Data Gap Transparency
Missing integrations are acknowledged, never held against the engineer. "GitHub data unavailable" is stated as context, not used as evidence of low productivity.
Frequently Asked Questions
How does Vereda help write performance reviews?
Vereda uses a conversational AI interface. You tell the AI what aspects to evaluate (technical skills, leadership, collaboration, etc.) and provide any specific examples. The AI then combines your input with data from Git, Jira, goals, and 1:1s to generate a structured review. You can refine the output until it matches your assessment.
What data sources inform the performance review?
Vereda pulls from multiple sources: Git commits and PR metrics, Jira or Linear activity, goal completion rates, action item progress, 1:1 check-in notes, and AI micro check-in responses. The more integrations you enable, the richer the data context. Missing data sources are acknowledged—never held against the engineer.
How does Vereda ensure fair and unbiased reviews?
Our AI prompts are specifically designed to: cite evidence before conclusions, avoid activity-count bias (quality over quantity), assess against level expectations (not arbitrary standards), acknowledge data limitations, and frame growth areas as aspirational opportunities.
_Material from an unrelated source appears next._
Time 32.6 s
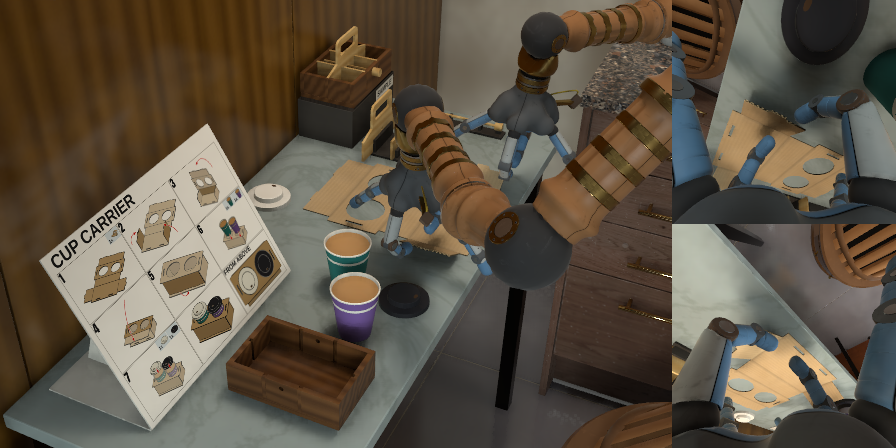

The AI shows its reasoning so you can verify fairness.
Can I customize the review format?
The core structure (summary, achievements, strengths, growth areas, development plan, rating) is consistent to ensure completeness. However, you can ask the AI to emphasize certain aspects, add sections, or adjust tone during the refinement phase. The manager always has final editorial control.
How often should I use Vereda for performance reviews?
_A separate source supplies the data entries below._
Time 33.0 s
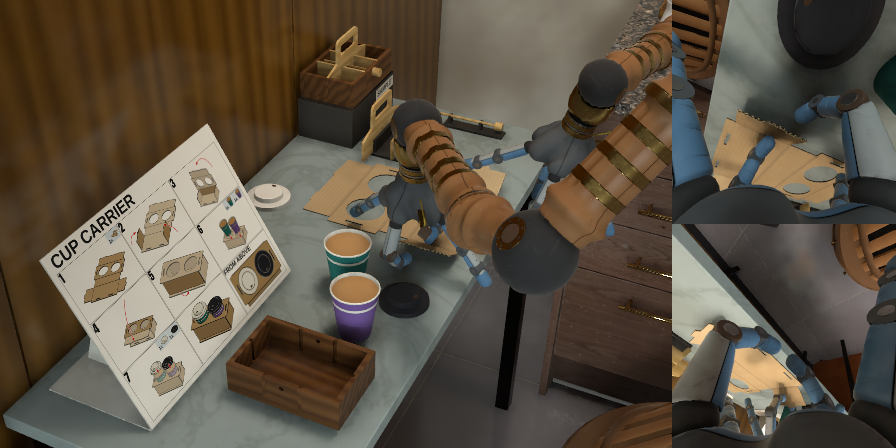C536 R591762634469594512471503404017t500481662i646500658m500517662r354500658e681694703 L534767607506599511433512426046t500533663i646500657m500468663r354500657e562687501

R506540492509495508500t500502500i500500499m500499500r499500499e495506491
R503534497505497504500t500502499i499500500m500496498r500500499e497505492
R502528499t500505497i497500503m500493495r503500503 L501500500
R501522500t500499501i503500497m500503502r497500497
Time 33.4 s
Most teams run formal reviews quarterly or semi-annually. Vereda supports any cadence. Because the system continuously collects data from standups, 1:1s, and goals, you're not starting from scratch each cycle. Monthly calibration sessions (like with our 9-box grid) complement formal review periods.
What if I disagree with the AI's assessment?
The AI generates a draft based on available data and your input—it's a starting point, not a final verdict. You can refine any section, ask for different emphasis, or override conclusions entirely. The review is yours; AI just accelerates the writing process.